GSEA analysis (A) comparing the genes in the microarray samples to those that were upregulated (B and C, top panels) or downregulated (B and C, bottom panels) from the claudin-low class (B) and luminal class (C) described in . See text for details. NES = Normalized enrichment score, GPV = Global p-value.

Figure 3. Snail and Slug expression in MCF-7 cells decreases the expression of differentiation markers, and increases the expression of TGF-beta pathway genes.

Heat maps depicting (A) differentiated cell markers (C) TGF-b pathway probes following Snail and Slug expression. (B, D and E) RT-PCR of cDNA with real-time quantitation following normalization to 18 s, MCF-7 Day 0 and control adenovirus. The data represents the average of three independent biological replicates.

Figure 4. TGFBR2 shows distinct histone acetylation patterns in MCF7 and MDA231, and this changes upon addition of Snail and Slug.

Primers for ChIP were designed across the TGFBR2 promoter region (A). Chromatin IP across the TGFBR2 promoter in MDA-MB-231 (C) demonstrated an increased amount of histone H3K9 acetylation compared to MCF-7 cells (B). Increased acetylation is also seen when Snail or Slug are expressed in MCF-7 cells (E and F), relative to the control-adenovirus infected cells (D). The data is representative of three independent biological replicates.

Figure 5. Treatment with a TGF-beta inhibitor reduces the migratory response to Snail and Slug.

(A) Cell migration assay using MDA-MB-231, uninfected MCF-7 cells, and MCF-7 cells infected with control, Snail or Slug adenoviruses (white bars), treated with DMSO (light grey bars) or with 10 µM final of the TGF-beta inhibitors LY364947 (dark grey bars) or SB431542 (black bars) for 2 days. The X-axis represents the total number of cells in 10 fields. The data represents the average of three independent biological replicates (* T-test p-value ≤0.05, **T-test p-value ≤0.01). (B) Addition of TGF-beta inhibitor does not affect repression of cell junction molecules CDH1, DSP and CLDN4. MCF-7 cells were untreated or treated with control or Snail adenovirus, and with DMSO vehicle or SB431542 for 2 days. RNA was isolated and RT-PCR of cDNA with real-time quantitation was performed following normalization to GAPDH, and MCF-7 Day 0. The data represents the average of three independent biological replicates.

Figure 6. A role for Snail and Slug in upregulating TGF-beta during EMT.

In normal breast cells, the TGF-beta pathway is active in keeping Estrogen receptor-alpha cells from proliferating.
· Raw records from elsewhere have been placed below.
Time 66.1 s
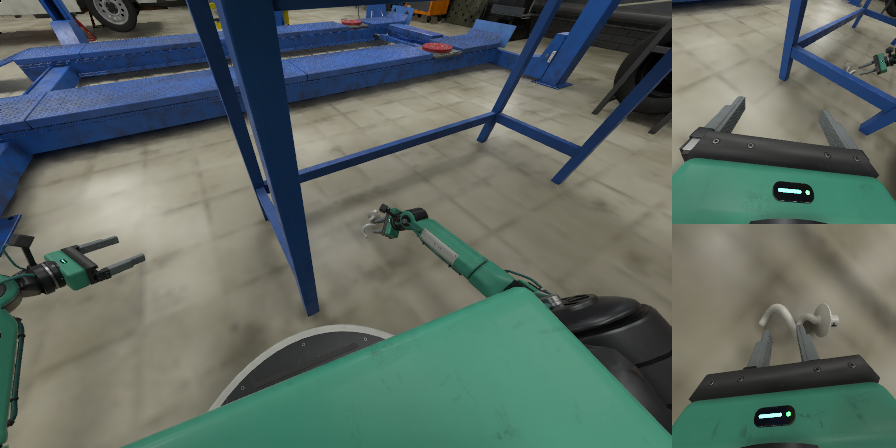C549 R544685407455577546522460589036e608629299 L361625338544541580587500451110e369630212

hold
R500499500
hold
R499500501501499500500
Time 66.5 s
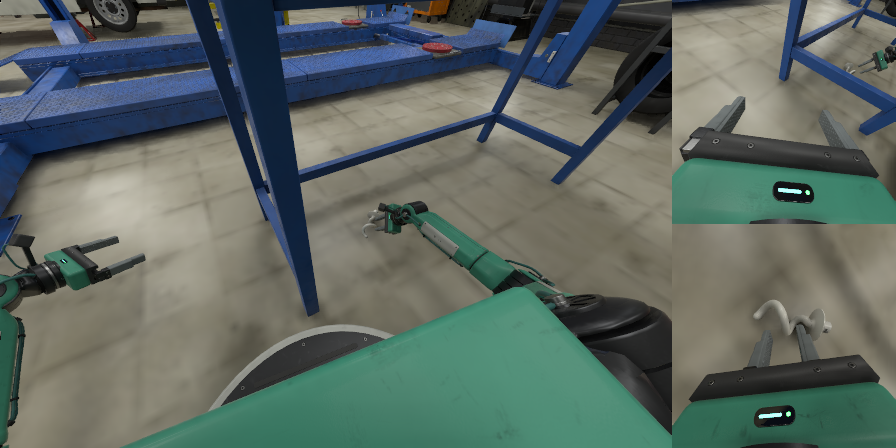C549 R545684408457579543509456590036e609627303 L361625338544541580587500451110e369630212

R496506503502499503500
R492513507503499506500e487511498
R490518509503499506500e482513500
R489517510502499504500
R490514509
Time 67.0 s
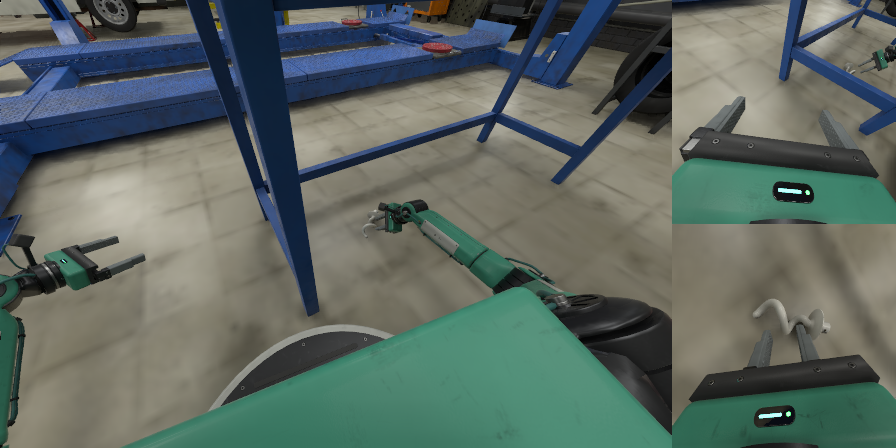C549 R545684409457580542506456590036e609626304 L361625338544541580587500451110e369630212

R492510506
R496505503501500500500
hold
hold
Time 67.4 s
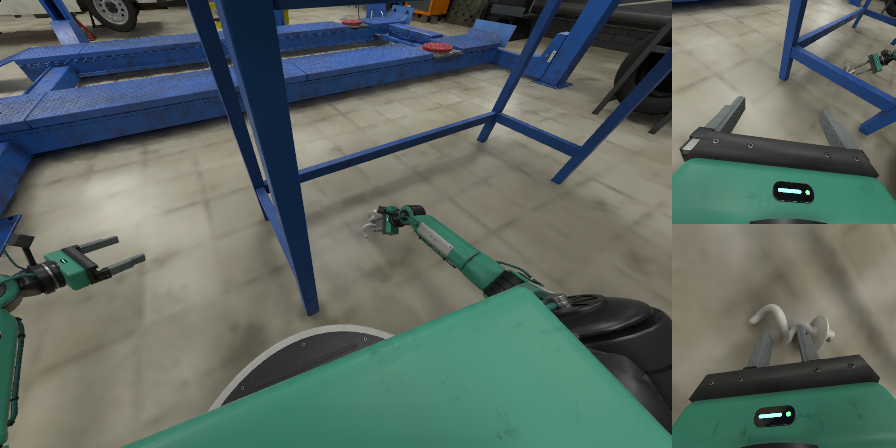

A) In cancer cells with a luminal phenotype (e.g. MCF-7), the TGF-beta pathway is downregulated, ER-alpha and MTA3 are expressed, and Snail expression is inhibited. This results in a differentiated and epithelial phenotype with well-preserved cell junctions, and the cells are adherent and non-migratory. B) During EMT, expression of Snail (and/or Slug) causes downregulation of ER-alpha and upregulation of the TGF-beta pathway. However, TGF-beta now serves a pro-metastatic role, and early progenitor markers are induced, resulting in a more ‘claudin-low’ morphology that is more mesenchymal and highly migratory.